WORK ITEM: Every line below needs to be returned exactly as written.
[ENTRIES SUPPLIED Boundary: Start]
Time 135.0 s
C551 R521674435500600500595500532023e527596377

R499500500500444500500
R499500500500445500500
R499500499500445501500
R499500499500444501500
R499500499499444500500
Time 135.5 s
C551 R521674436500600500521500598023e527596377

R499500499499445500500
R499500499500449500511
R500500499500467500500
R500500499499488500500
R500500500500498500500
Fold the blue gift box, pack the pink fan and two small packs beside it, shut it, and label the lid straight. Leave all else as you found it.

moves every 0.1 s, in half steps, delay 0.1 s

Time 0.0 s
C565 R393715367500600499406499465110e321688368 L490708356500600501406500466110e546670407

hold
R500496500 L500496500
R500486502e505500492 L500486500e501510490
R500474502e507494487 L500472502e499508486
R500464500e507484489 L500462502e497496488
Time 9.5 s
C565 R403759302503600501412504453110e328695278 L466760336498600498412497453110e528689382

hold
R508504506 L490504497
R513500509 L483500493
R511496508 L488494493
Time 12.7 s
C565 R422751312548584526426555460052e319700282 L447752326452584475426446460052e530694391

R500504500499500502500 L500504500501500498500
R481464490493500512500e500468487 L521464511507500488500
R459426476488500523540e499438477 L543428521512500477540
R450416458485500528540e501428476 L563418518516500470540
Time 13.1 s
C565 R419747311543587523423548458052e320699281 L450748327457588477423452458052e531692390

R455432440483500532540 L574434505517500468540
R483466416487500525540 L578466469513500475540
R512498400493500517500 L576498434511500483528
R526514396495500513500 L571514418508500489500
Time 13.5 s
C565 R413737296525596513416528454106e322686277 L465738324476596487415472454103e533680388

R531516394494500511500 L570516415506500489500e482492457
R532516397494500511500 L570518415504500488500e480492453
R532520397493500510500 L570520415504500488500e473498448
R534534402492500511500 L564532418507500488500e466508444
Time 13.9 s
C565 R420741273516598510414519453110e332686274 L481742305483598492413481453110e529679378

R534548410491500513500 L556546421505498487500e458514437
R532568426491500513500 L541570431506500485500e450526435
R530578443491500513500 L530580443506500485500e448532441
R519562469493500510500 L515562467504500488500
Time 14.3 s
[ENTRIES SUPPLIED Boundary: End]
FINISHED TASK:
Time 135.0 s
C551 R521674435500600500595500532023e527596377

R499500500500444500500
R499500500500445500500
R499500499500445501500
R499500499500444501500
R499500499499444500500
Time 135.5 s
C551 R521674436500600500521500598023e527596377

R499500499499445500500
R499500499500449500511
R500500499500467500500
R500500499499488500500
R500500500500498500500
Fold the blue gift box, pack the pink fan and two small packs beside it, shut it, and label the lid straight. Leave all else as you found it.

moves every 0.1 s, in half steps, delay 0.1 s

Time 0.0 s
C565 R393715367500600499406499465110e321688368 L490708356500600501406500466110e546670407

hold
R500496500 L500496500
R500486502e505500492 L500486500e501510490
R500474502e507494487 L500472502e499508486
R500464500e507484489 L500462502e497496488
Time 9.5 s
C565 R403759302503600501412504453110e328695278 L466760336498600498412497453110e528689382

hold
R508504506 L490504497
R513500509 L483500493
R511496508 L488494493
Time 12.7 s
C565 R422751312548584526426555460052e319700282 L447752326452584475426446460052e530694391

R500504500499500502500 L500504500501500498500
R481464490493500512500e500468487 L521464511507500488500
R459426476488500523540e499438477 L543428521512500477540
R450416458485500528540e501428476 L563418518516500470540
Time 13.1 s
C565 R419747311543587523423548458052e320699281 L450748327457588477423452458052e531692390

R455432440483500532540 L574434505517500468540
R483466416487500525540 L578466469513500475540
R512498400493500517500 L576498434511500483528
R526514396495500513500 L571514418508500489500
Time 13.5 s
C565 R413737296525596513416528454106e322686277 L465738324476596487415472454103e533680388

R531516394494500511500 L570516415506500489500e482492457
R532516397494500511500 L570518415504500488500e480492453
R532520397493500510500 L570520415504500488500e473498448
R534534402492500511500 L564532418507500488500e466508444
Time 13.9 s
C565 R420741273516598510414519453110e332686274 L481742305483598492413481453110e529679378

R534548410491500513500 L556546421505498487500e458514437
R532568426491500513500 L541570431506500485500e450526435
R530578443491500513500 L530580443506500485500e448532441
R519562469493500510500 L515562467504500488500
Time 14.3 s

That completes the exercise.